Normally, this would be an easy call: I’d join the conservative pundits and Republican politicians who say Obama should strongly support the Iranians who are protesting the stolen June 12 election. Why not stand with the forces of democracy, the forces allied against “re-elected” President Mahmoud Ahmadinejad?
However, nothing about this situation is easy.
Nine times out of ten, I line up with the foreign-policy vision of the so-called “neoconservatives.” If “neoconservatism” is defined as the belief that the spread of democracy worldwide will lead to the lessening of international tensions, then consider me a devout follower. If I were President, I’d nominate William Kristol for Secretary of Defense, and Irving Kristol for Secretary of State.
Yet “neoconservatism” does have its limitations, and we may be seeing those limitations on display in the right’s general reaction to the Iran situation.

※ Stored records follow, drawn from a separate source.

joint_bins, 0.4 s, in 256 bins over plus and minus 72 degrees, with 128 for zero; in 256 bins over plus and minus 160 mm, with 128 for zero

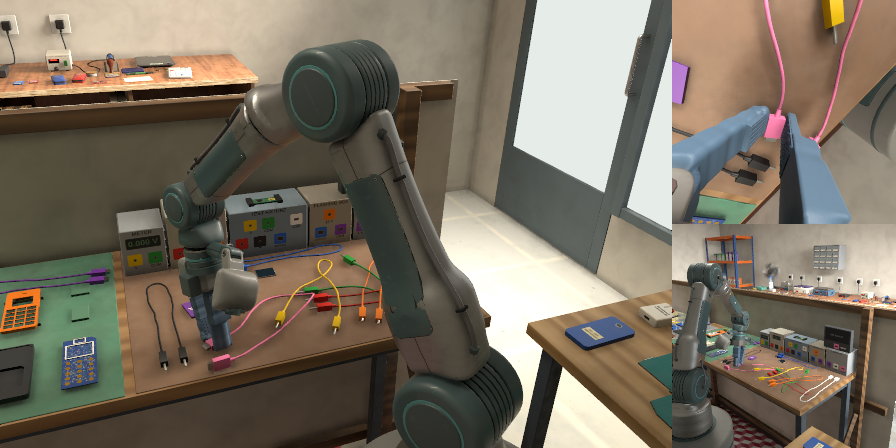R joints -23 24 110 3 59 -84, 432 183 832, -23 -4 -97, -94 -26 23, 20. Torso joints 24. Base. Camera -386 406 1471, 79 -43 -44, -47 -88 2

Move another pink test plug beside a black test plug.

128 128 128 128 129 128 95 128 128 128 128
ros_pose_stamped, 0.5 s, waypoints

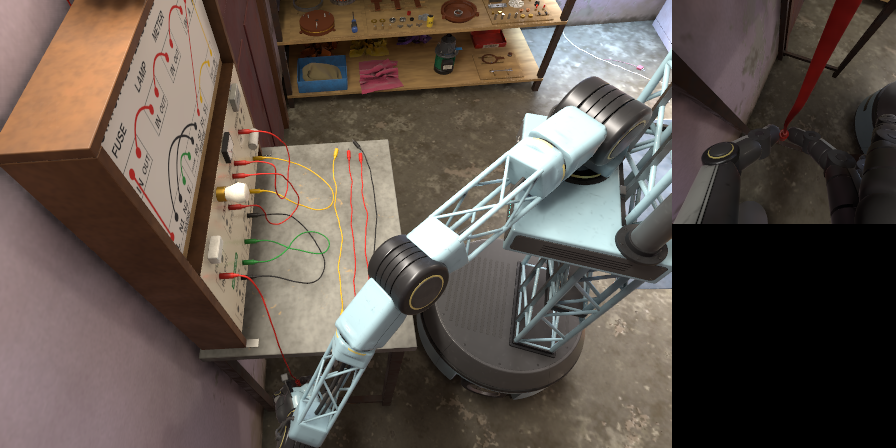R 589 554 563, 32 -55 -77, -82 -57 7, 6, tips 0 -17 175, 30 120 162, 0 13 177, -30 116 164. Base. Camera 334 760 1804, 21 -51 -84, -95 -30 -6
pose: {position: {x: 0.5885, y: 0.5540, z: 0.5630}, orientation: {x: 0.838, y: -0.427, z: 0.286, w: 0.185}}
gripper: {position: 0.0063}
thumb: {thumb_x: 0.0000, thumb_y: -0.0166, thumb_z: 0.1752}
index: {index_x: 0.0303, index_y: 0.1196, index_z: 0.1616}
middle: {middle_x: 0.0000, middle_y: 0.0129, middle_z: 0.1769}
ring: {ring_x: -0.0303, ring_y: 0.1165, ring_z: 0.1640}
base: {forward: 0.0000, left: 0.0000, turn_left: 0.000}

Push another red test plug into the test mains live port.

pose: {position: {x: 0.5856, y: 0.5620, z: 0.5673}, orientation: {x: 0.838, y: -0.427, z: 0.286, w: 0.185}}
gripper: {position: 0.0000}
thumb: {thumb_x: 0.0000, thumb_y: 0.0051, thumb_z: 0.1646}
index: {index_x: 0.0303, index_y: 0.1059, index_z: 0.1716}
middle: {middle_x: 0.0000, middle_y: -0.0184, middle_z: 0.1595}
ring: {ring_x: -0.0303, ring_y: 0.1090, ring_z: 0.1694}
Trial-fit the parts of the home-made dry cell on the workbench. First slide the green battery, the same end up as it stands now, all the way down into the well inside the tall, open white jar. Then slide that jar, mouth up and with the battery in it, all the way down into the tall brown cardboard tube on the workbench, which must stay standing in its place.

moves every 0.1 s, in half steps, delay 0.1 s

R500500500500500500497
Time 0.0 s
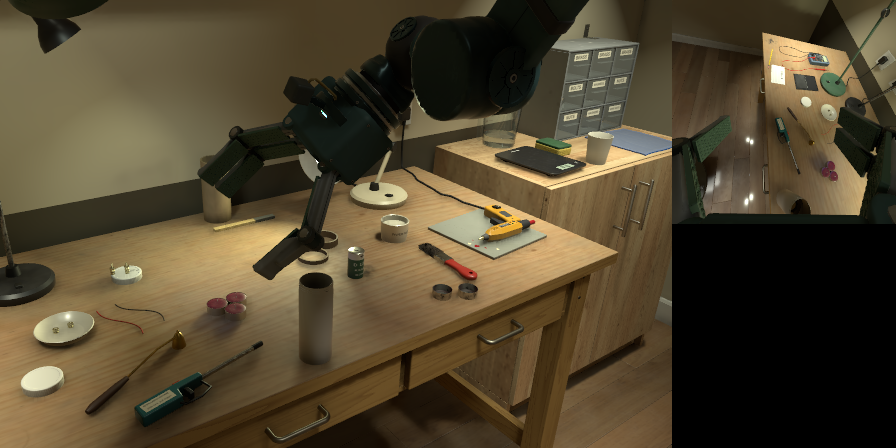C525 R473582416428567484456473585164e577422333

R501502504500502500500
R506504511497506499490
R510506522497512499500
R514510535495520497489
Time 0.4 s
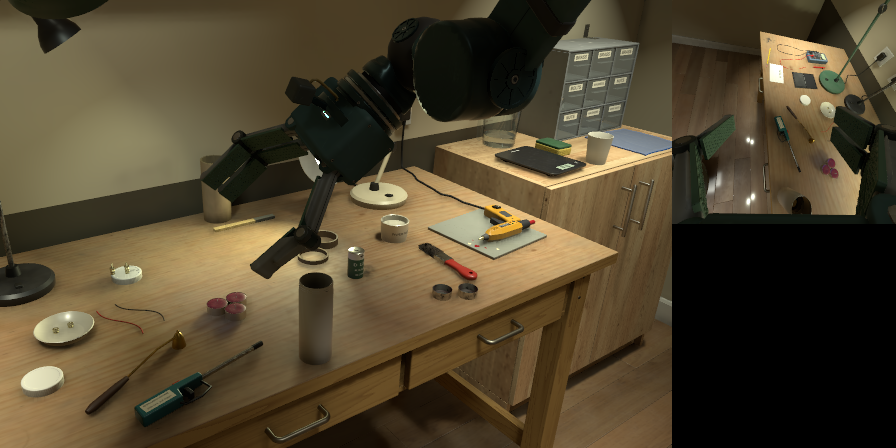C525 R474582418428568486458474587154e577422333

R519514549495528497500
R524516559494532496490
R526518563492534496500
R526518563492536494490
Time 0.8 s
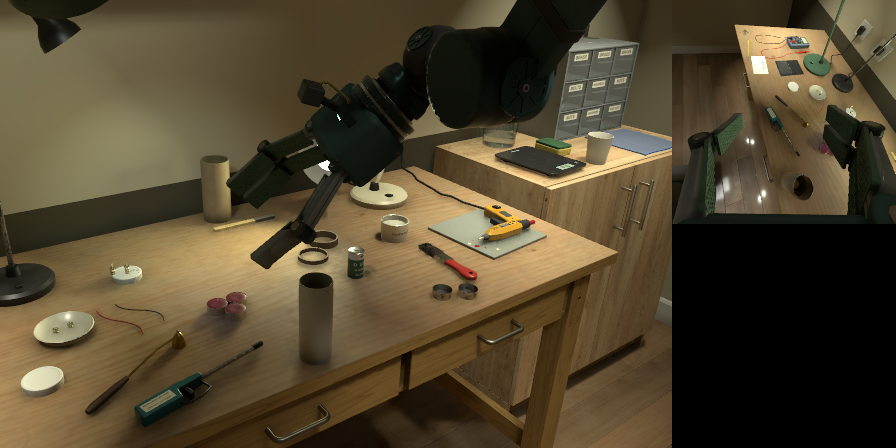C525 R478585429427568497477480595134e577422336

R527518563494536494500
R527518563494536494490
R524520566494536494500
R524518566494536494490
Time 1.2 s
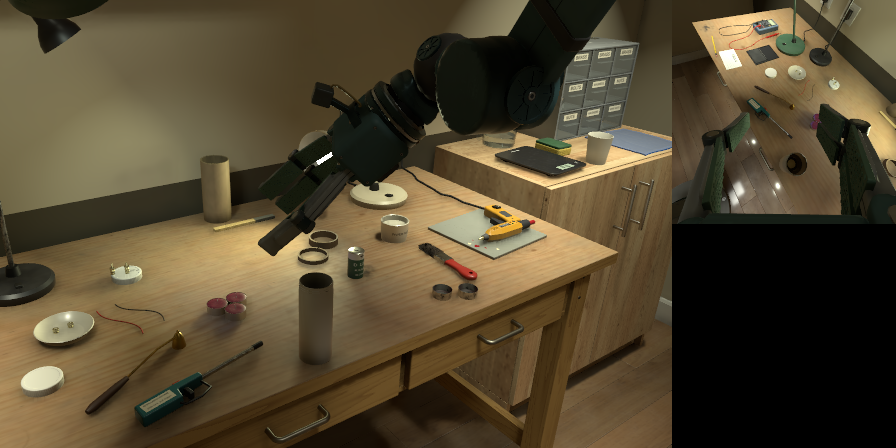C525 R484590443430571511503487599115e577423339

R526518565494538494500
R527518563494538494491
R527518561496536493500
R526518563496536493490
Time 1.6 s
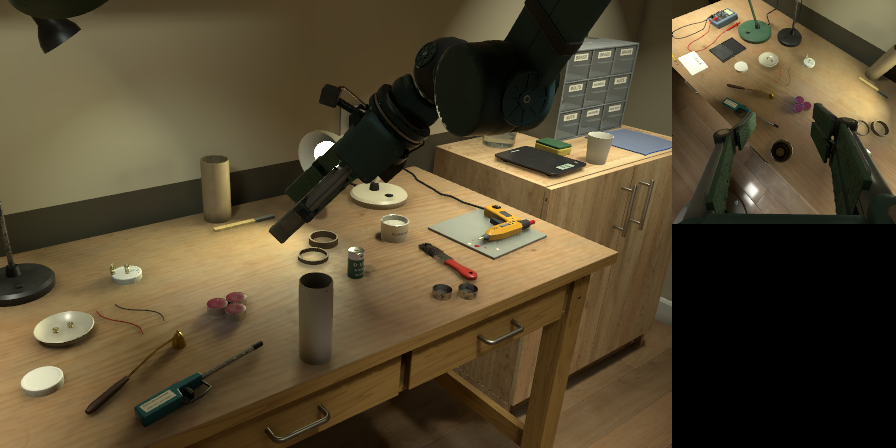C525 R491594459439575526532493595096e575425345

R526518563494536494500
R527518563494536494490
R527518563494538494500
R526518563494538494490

You don’t have to be a hardcore left-winger to realize that there may be unforeseen consequences if Obama gives an official thumbs-up to the protesters. We’re not terribly popular in Iran; we haven’t been liked since Operation Ajax. They didn’t hold fifty-two Americans hostage for fourteen months because they thought we were such nice guys.
As George Will pointed out in a June 21 appearance on ABC’s This Week, “…The people on the streets [in Iran] know full well what the American attitude toward the regime is. And they don’t need that reinforced.” Two days prior, Peggy Noonan touched upon a similar theme in the Wall Street Journal:
“To insist the American president, in the first days of the rebellion, insert the American government into the drama was shortsighted and mischievous. The ayatollahs were only too eager to demonize the demonstrators as mindless lackeys of the Great Satan Cowboy Uncle Sam, or whatever they call us this week…Should there at this point, more than a week into the story, be a formal declaration of support from the U.S. government? Certainly it’s time for an indignant statement on the abuses, including killings and beatings, perpetrated by the government and against the opposition. It’s never wrong to be on the side of civilization. Beyond that, what would be efficacious? It must be asked if a formal statement of support for the rebels would help them. And they’d have a better sense of it than we.”

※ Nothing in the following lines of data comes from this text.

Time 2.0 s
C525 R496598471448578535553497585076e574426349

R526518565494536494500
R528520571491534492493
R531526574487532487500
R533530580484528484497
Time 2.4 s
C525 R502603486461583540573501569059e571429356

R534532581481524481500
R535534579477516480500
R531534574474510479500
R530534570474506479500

Of course, the main problem with the idea of Obama endorsing the protesters is that the anti-Ahmadinejad activists backed a candidate who isn’t that much of an improvement over the incumbent, from a Western standpoint. We are supposed to believe that Mir-Hossein Mousavi is an Iranian moderate, that he will not burn with contempt towards Israel, that he is not the demented, demonic figure Ahmadinejad has revealed himself to be. In order words, we are supposed to forget that the former Prime Minister was allegedly involved in the October 1983 Marine barracks bombing in Beirut, Lebanon. It is hard to believe that certain conservatives who encouraged Americans not to forget about William Ayers’ history of radicalism in 2008 now apparently want Americans to forget about Mousavi’s history of radicalism in 2009.
Yes, there is an irresistible urge among American conservatives to support foreigners who appear to be freedom fighters, as well as an irresistible urge to expose Obama as a wimp. However, irresistible urges are the most dangerous urges of all, no?

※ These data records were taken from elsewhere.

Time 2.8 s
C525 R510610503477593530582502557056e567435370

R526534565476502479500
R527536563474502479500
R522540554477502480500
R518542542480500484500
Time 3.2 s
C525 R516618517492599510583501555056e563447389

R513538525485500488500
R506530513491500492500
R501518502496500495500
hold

My heart wants to criticize Obama for his caution, but my head does not. The “neoconservative” instinct—a basic instinct, if you will—compels me to denounce Obama as a coward, to declare that Ronald Reagan and George W. Bush would not have hesitated to use the Presidential bully pulpit to embrace the cause of Iranian democracy. Yet there are realities that temper this instinct—the realities of a complex situation in a complex world.
Is Obama wrong? Are the “neoconservatives” wrong? Are Will and Noonan wrong? Are the protesters actually wrong? Or is there no real “wrong” or “right” answer?
Has Obama shown real leadership with regard to Iran? Considering what’s at stake, is it even possible for him to do so?
The President is trying to be neither belligerent nor bland. It would be nice to see him be bold—but in this case, how does one define boldness?